Die Forscher zeigen in ihrer aktuellen Arbeit, dass Moleküle der Bakterien, die im mütterlichen Darm leben, in den Körper der Mutter eindringen können. Sie werden via Plazenta oder nach der Geburt über Antikörper, die in der Muttermilch enthalten sind, an das Kind weitergegeben. Diese bakteriellen Bestandteile sind ungefährlich, sie rufen keine Infektion hervor. Stattdessen stimulieren sie Zellen im Körper des Babys und wappnen dessen Immunsystem und Darm für den Moment nach der Geburt, wenn das Neugeborene selbst mit lebenden Bakterien im eigenen Darm umgehen muss.

„Für diese Arbeit haben wir Bakterien untersucht, die keine Krankheit verursachen. Aber mit großer Wahrscheinlichkeit gelten die Ergebnisse auch für gefährliche Krankheitserreger, gegen die sich das Neugeborene dann dank vorbereitetem Immunsystem besser wehren kann“, sagt Mathias Heikenwälder. Forschungsleiter Andrew Macpherson vom Inselspital Bern ergänzt: „Wir wussten immer schon, dass wir unseren Müttern für ihre Liebe und ihre schützende Zuneigung dankbar sein dürfen. Jetzt wissen wir, dass wir ihnen auch für ihre Darmflora danken sollten.“

Mercedes Gomez de Agüero, Stephanie C. Ganal-Vonarburg,  Tobias Fuhrer, Sandra Rupp, Yasuhiro Uchimura, Hai Li, Anna Steinert, Mathias Heikenwälder, Siegfried Hapfelmeier, Uwe Sauer, Kathy D. McCoy, Andrew J. Macpherson: The maternal microbiota drives early postnatal innate immune development: Science 2016, DOI: 10.1126/science.aad2571

Das Deutsche Krebsforschungszentrum (DKFZ) ist mit mehr als 3.000 Mitarbeiterinnen und Mitarbeitern die größte biomedizinische Forschungseinrichtung in Deutschland.
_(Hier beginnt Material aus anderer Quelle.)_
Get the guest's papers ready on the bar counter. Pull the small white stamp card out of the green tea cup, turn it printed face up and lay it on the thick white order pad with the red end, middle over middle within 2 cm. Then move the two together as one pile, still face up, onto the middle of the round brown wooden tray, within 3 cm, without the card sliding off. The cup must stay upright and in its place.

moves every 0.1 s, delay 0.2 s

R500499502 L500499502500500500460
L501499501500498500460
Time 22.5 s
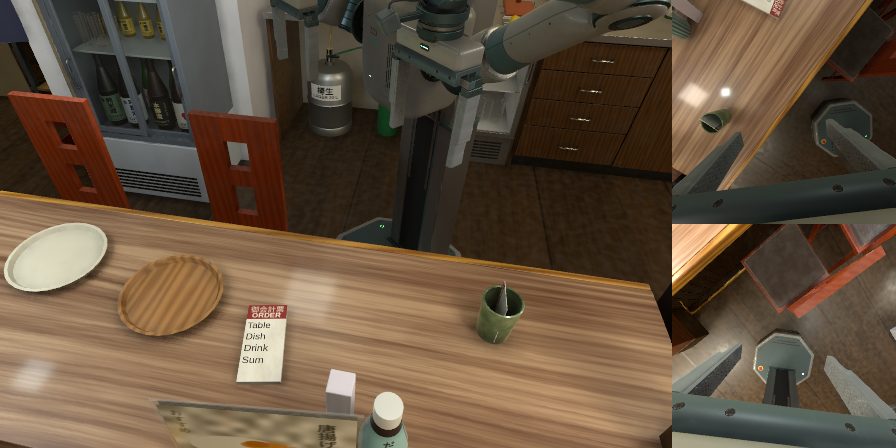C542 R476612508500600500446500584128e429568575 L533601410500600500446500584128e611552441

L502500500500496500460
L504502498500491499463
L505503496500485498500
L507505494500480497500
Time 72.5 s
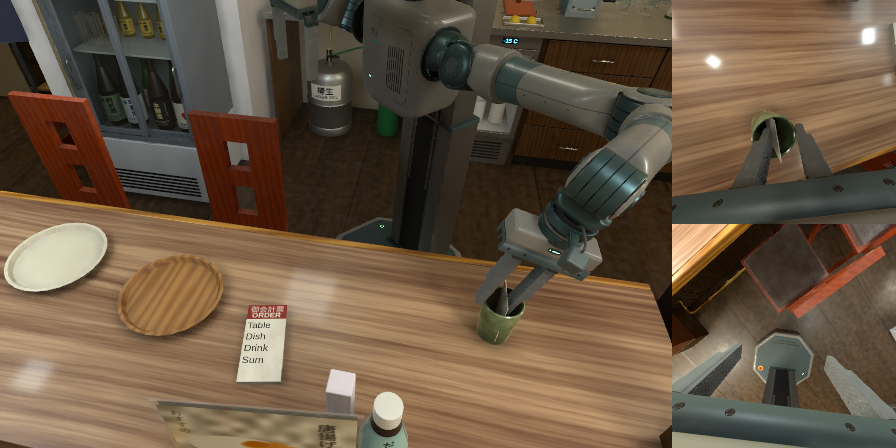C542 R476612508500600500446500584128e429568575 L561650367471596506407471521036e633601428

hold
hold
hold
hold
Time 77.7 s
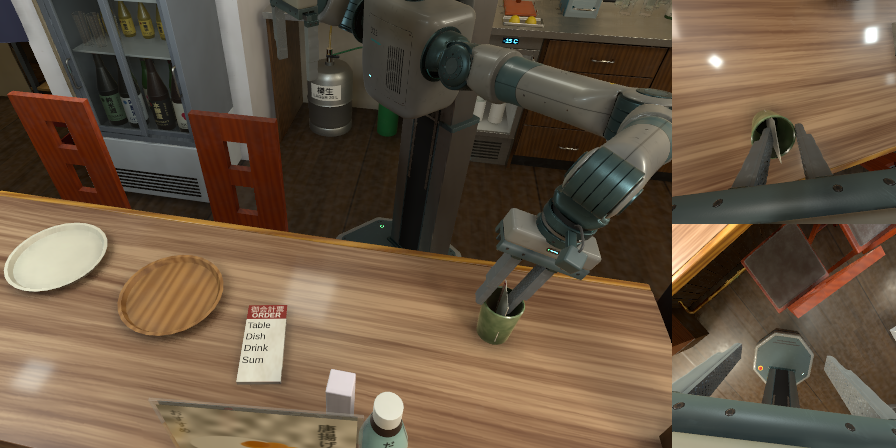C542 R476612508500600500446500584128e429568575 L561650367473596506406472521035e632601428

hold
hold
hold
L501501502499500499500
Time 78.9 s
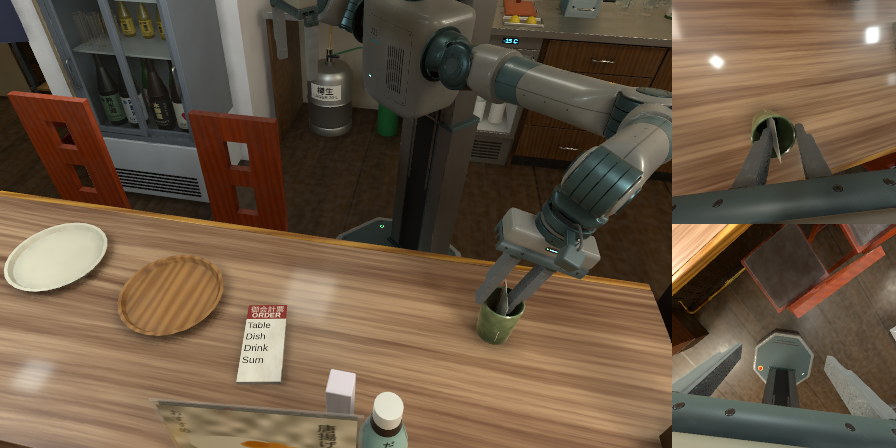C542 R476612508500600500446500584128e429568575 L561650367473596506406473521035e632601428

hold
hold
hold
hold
Über 1.300 Wissenschaftlerinnen und Wissenschaftler erforschen im DKFZ, wie Krebs entsteht, erfassen Krebsrisikofaktoren und suchen nach neuen Strategien, die verhindern, dass Menschen an Krebs erkranken. Sie entwickeln neue Methoden, mit denen Tumoren präziser diagnostiziert und Krebspatienten erfolgreicher behandelt werden können. Beim Krebsinformationsdienst (KID) des DKFZ erhalten Betroffene, interessierte Bürger und Fachkreise individuelle Antworten auf alle Fragen zum Thema Krebs. Gemeinsam mit Partnern aus den Universitätskliniken betreibt das DKFZ das Nationale Centrum für Tumorerkrankungen (NCT) an den Standorten Heidelberg und Dresden, in Heidelberg außerdem das Hopp-Kindertumorzentrum KiTZ. Im Deutschen Konsortium für Translationale Krebsforschung (DKTK), einem der sechs Deutschen Zentren für Gesundheitsforschung, unterhält das DKFZ Translationszentren an sieben universitären Partnerstandorten. Die Verbindung von exzellenter Hochschulmedizin mit der hochkarätigen Forschung eines Helmholtz-Zentrums an den NCT- und den DKTK-Standorten ist ein wichtiger Beitrag, um vielversprechende Ansätze aus der Krebsforschung in die Klinik zu übertragen und so die Chancen von Krebspatienten zu verbessern. Das DKFZ wird zu 90 Prozent vom Bundesministerium für Bildung und Forschung und zu 10 Prozent vom Land Baden-Württemberg finanziert und ist Mitglied in der Helmholtz-Gemeinschaft Deutscher Forschungszentren.